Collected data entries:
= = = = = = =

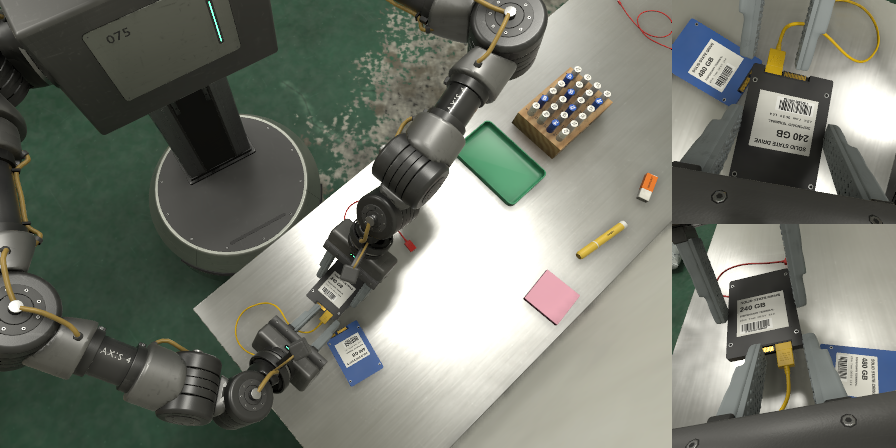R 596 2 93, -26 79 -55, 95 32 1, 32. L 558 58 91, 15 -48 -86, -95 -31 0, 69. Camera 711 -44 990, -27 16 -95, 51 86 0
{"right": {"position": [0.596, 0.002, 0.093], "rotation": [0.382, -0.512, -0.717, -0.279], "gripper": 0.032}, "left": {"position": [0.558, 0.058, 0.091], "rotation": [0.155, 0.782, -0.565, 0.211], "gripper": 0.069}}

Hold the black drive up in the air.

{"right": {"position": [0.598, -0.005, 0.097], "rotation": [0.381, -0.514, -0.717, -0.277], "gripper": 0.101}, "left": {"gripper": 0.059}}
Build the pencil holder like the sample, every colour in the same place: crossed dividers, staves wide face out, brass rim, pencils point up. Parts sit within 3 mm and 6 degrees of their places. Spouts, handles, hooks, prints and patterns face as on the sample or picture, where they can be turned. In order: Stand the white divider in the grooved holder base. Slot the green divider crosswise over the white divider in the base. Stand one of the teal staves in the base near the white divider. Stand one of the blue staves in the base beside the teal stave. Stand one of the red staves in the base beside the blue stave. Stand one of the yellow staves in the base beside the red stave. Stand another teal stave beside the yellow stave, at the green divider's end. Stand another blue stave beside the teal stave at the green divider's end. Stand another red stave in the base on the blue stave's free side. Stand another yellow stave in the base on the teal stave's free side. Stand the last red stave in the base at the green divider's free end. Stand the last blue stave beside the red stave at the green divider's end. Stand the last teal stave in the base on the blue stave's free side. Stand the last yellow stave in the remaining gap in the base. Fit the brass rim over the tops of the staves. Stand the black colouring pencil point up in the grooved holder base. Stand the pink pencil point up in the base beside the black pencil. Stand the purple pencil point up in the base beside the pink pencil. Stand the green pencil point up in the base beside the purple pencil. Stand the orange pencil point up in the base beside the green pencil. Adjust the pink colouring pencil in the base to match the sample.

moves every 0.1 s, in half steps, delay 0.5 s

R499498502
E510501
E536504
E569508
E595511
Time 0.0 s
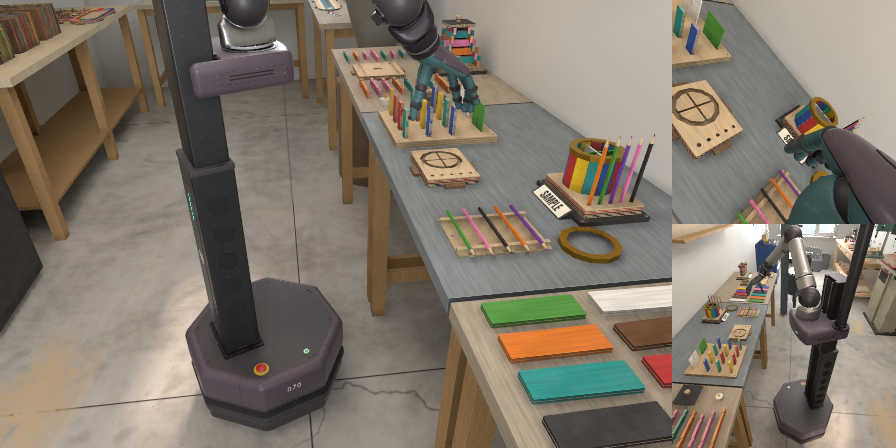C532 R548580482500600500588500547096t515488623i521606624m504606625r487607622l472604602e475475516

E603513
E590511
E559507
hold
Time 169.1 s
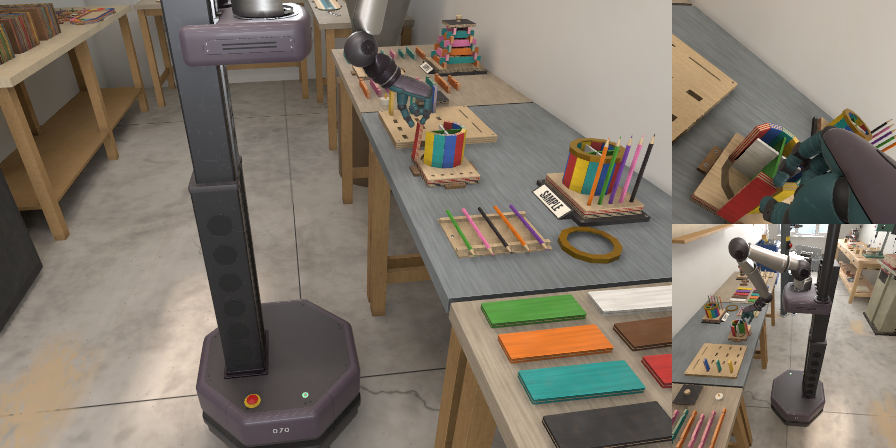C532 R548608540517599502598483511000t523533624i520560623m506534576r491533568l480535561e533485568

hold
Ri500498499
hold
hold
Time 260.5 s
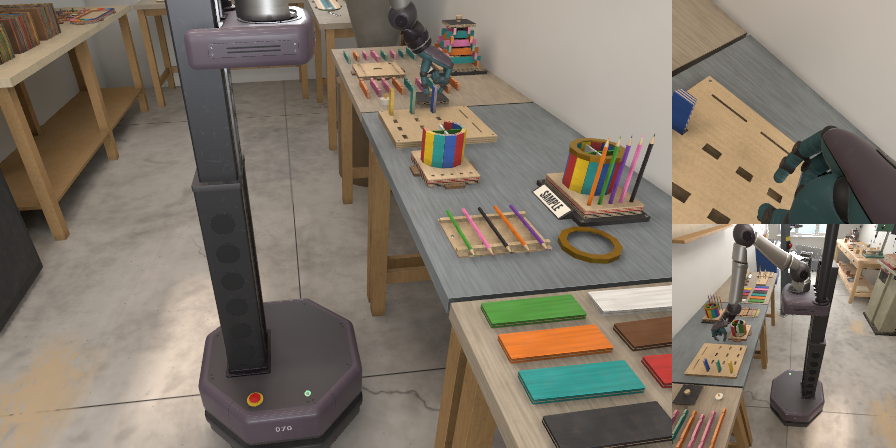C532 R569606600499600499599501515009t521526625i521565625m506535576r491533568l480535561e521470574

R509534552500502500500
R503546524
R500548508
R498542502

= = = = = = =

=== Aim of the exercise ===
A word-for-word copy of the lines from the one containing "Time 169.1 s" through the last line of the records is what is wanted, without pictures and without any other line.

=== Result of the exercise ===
Time 169.1 s
C532 R548608540517599502598483511000t523533624i520560623m506534576r491533568l480535561e533485568

hold
Ri500498499
hold
hold
Time 260.5 s
C532 R569606600499600499599501515009t521526625i521565625m506535576r491533568l480535561e521470574

R509534552500502500500
R503546524
R500548508
R498542502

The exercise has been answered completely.